The Connecticut Sun cut Bridget Carleton four games into her 2019 rookie season. Weeks later, she got a call from Reeve. Carleton has gradually become one of Minnesota's most important players. A 44 percent three-point shooter this season, she made the go-ahead free throws that won the Lynx Game 4. After role player extraordinaire Leonie Fiebich hit the first bucket of overtime in Game 5, only the Liberty’s second three of the game, her coach could breathe easier. “I'm going to tell you this as a fact,” Brondello said wryly. “Whoever scores first in overtime usually wins. I was confident after that.” Fiebich, the 24-year-old German rookie, came to New York as a not-so-random trade throw-in. Though she was drafted by Los Angeles and then had her rights sent to Chicago, Fiebich said neither team kept in touch with her. “I don’t think that they had any use for me at that moment, so they acted like I was not part of their organization,” she told Winsdr recently.
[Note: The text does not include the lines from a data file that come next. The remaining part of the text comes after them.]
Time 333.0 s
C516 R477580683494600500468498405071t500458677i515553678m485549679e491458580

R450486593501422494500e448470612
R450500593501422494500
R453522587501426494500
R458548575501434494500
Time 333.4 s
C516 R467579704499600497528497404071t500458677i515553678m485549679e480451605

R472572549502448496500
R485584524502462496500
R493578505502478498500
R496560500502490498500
The Liberty had been eyeing her international games and jumped at the chance to acquire her. “It was the first time that an organization was really interested,” she said.
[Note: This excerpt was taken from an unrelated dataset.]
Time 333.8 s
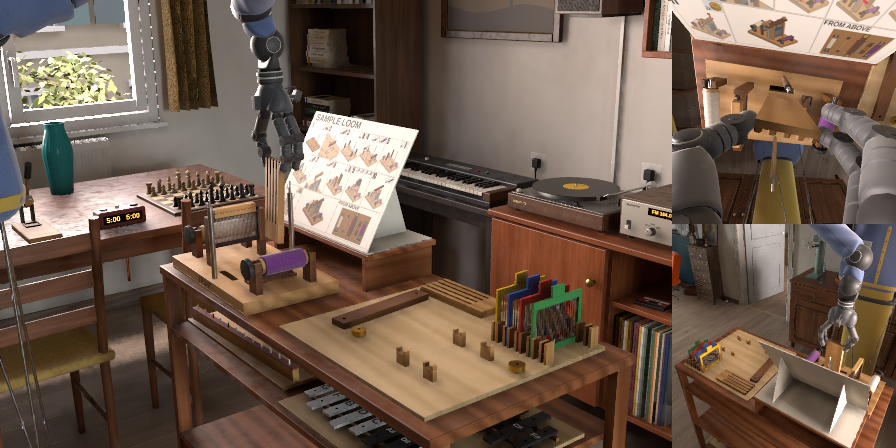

The Lynx drafted Collier, a franchise player, with the sixth overall pick—no tank necessary. As a champagne-drunk Stewart pointed out in the postgame press conference, Sabally played few minutes in the semifinals series against the Aces, but the Liberty were surely glad for drafting her in 2022 and keeping her around when she scored nine points in the third quarter of Game 5 and gave her team new life.
Build rosters that make sense, win games with those rosters, and fans will respond. This applies in any sport, but especially so in this league, which will always face some hostility to the idea that a WNBA team can be a meaningful part of a person’s life. On game days and on the days between them, these teams both felt like part of the air. Pardon the Thomas Friedman bit: As fun as the arenas in Minneapolis and Brooklyn were, some moments outside them could be just as invigorating. I dodged bootleg Liberty T-shirt sellers on walks to the arena. I’m ashamed, but also a little chuffed, to admit I had the time for Game 5 wrong until I overheard two valet drivers in Minneapolis talking about it. (National Sunday WNBA games usually get played in the afternoon, not in primetime.) Last night, as I slipped out of the Liberty's arena at an awful hour, a nearby deliveryman with a hand truck full of boxes hollered “Sweetie!” at me, beginning what I was sure would be garden-variety street harassment before he congratulated me on making franchise history. He thought I was employed by the team. A city loves a winner.